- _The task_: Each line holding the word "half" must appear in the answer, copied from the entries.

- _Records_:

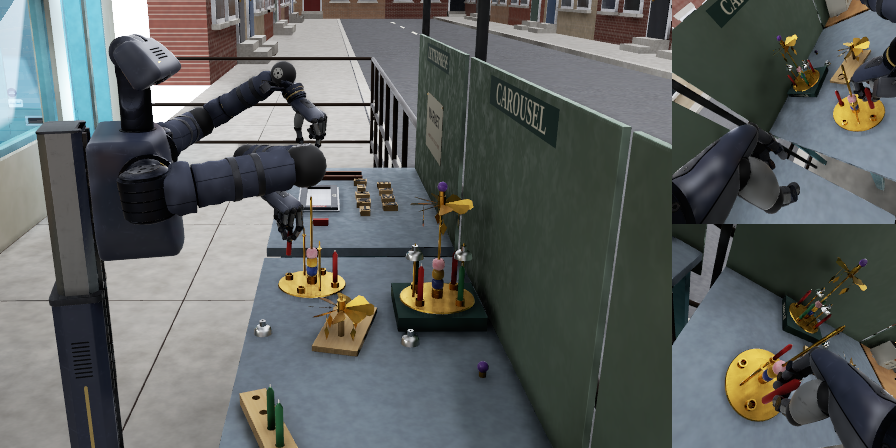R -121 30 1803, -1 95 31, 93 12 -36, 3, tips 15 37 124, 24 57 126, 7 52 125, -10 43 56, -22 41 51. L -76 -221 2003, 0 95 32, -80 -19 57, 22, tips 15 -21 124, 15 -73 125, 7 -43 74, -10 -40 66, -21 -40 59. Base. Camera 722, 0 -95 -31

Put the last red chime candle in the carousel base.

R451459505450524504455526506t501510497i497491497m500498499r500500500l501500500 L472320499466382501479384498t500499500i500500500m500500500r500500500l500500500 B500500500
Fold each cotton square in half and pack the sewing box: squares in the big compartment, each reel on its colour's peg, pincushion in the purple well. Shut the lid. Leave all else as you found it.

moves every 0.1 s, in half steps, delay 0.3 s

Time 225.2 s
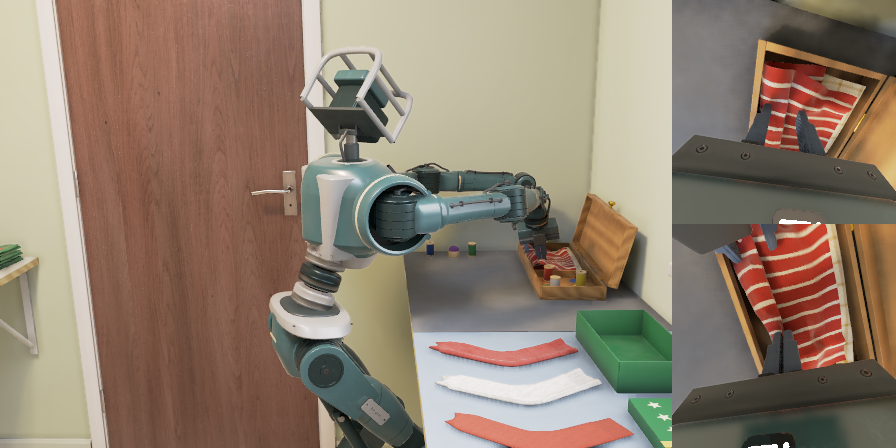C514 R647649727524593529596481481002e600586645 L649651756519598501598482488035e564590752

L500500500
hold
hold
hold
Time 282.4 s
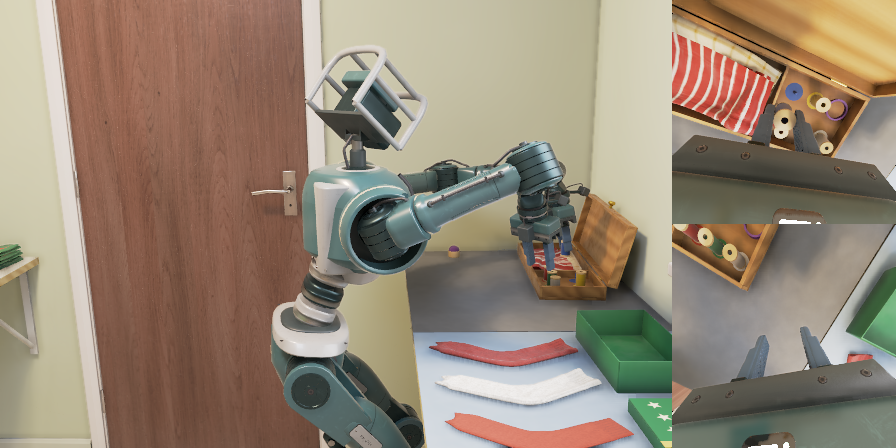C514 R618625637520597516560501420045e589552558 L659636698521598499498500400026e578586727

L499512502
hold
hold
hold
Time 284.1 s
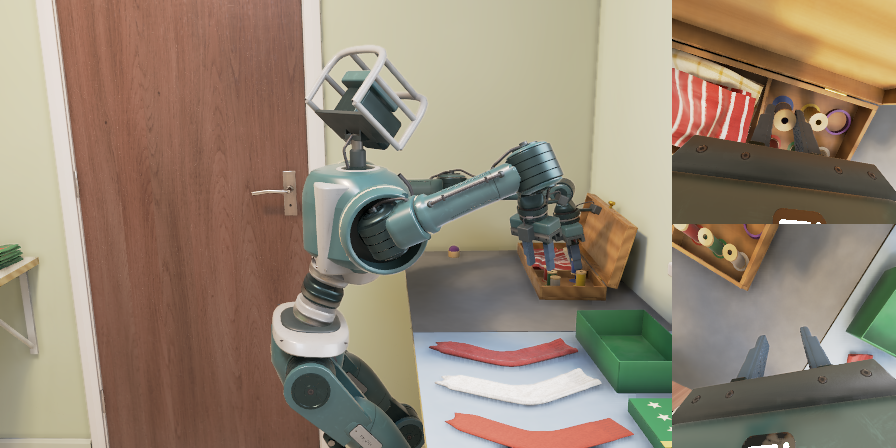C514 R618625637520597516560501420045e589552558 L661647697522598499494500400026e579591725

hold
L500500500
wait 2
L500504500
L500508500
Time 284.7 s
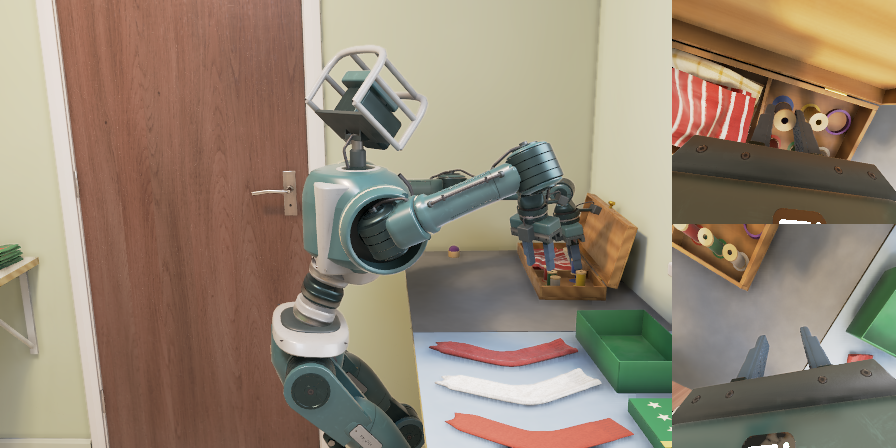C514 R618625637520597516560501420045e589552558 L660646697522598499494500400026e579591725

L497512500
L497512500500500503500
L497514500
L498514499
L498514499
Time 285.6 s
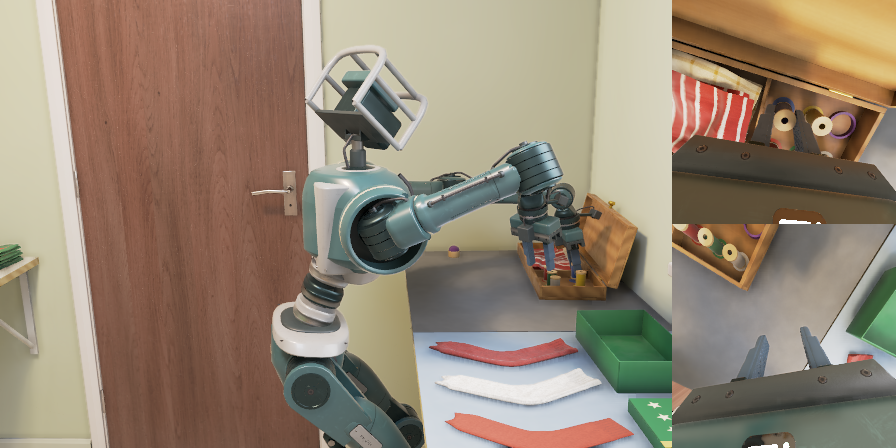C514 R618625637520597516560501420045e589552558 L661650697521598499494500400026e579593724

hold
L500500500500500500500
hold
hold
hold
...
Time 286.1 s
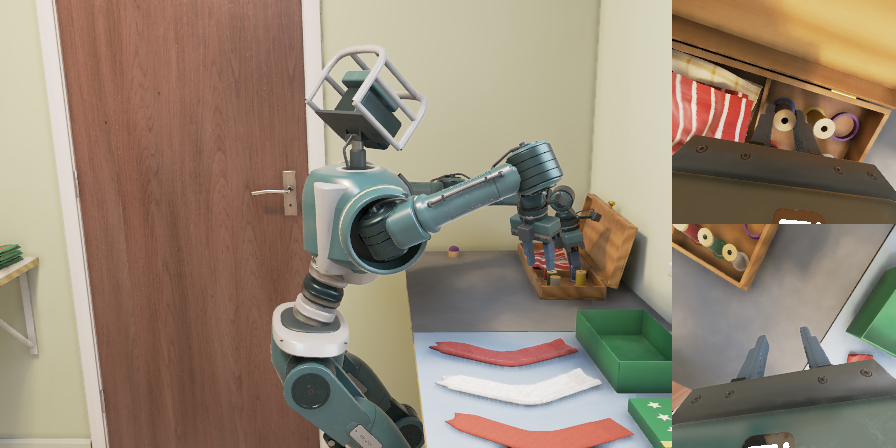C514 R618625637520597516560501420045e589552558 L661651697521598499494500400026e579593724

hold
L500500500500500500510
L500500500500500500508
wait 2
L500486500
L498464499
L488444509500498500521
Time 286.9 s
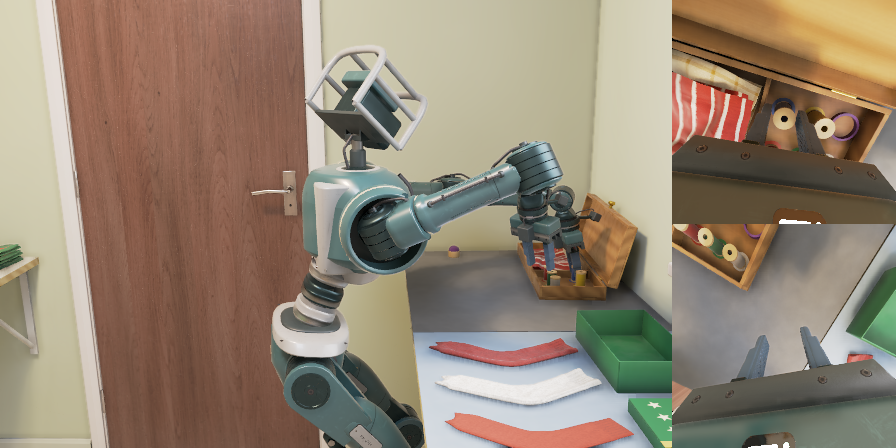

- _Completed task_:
Fold each cotton square in half and pack the sewing box: squares in the big compartment, each reel on its colour's peg, pincushion in the purple well. Shut the lid. Leave all else as you found it.
moves every 0.1 s, in half steps, delay 0.3 s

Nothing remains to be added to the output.